There are numerous sources of information on the net. They can be more or less biaised or reliable and it is sometimes difficult to know where the truth is.

The GDELT project follows news fom thousands of news sites in real time, all over the world. It records the URL, the topic, the publication time, the site and several additional metadata describing each article. Every 15 min the site is updated to release the latest activity in the world of medias.

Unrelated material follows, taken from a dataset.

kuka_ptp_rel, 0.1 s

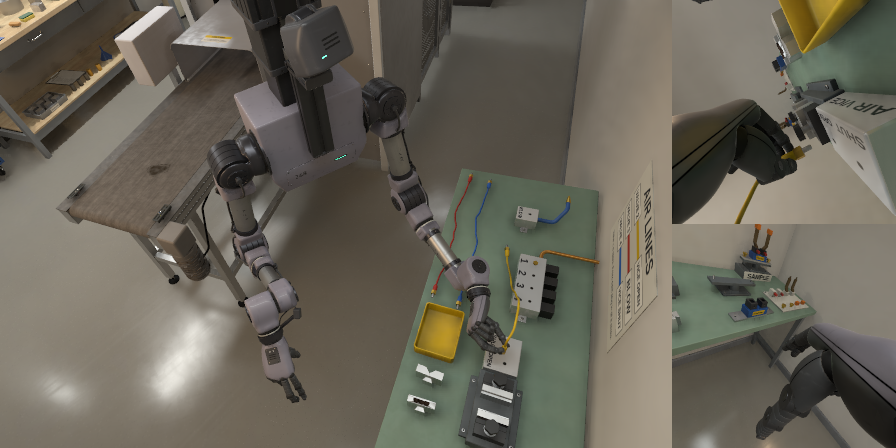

This rich dataset provides interesting information about the behavior and interaction between news sites. We have started several data science projects to extract valuable information about news from this data. From these first analyses, many questions arise. What is the influence of particular sites over the others? Can we group news sources from the information they provide, can we spot some abnormal behavior, can we classify the reliability of news sources? What is the behavior of news sites when a controversial information appears? Similarly for the news, can we spot particular patterns of appearance that would help us classify the news (without reading its content)? Can we detect fake news?

All these questions needs an in-depth analysis of the GDELT dataset, with the latest data processing methods and machine learning algorithms.

The student will perform data analysis using methods from a wide range of data science techniques. This includes:

  • data cleaning,
  • basic statistical analyses to understand the news environment and the news propagation,
  • unsupervised and/or supervised learning to automatically detect fake or controversial news,
  • visualization methods.

The project will be implemented in Python and the student should be familiar with programming.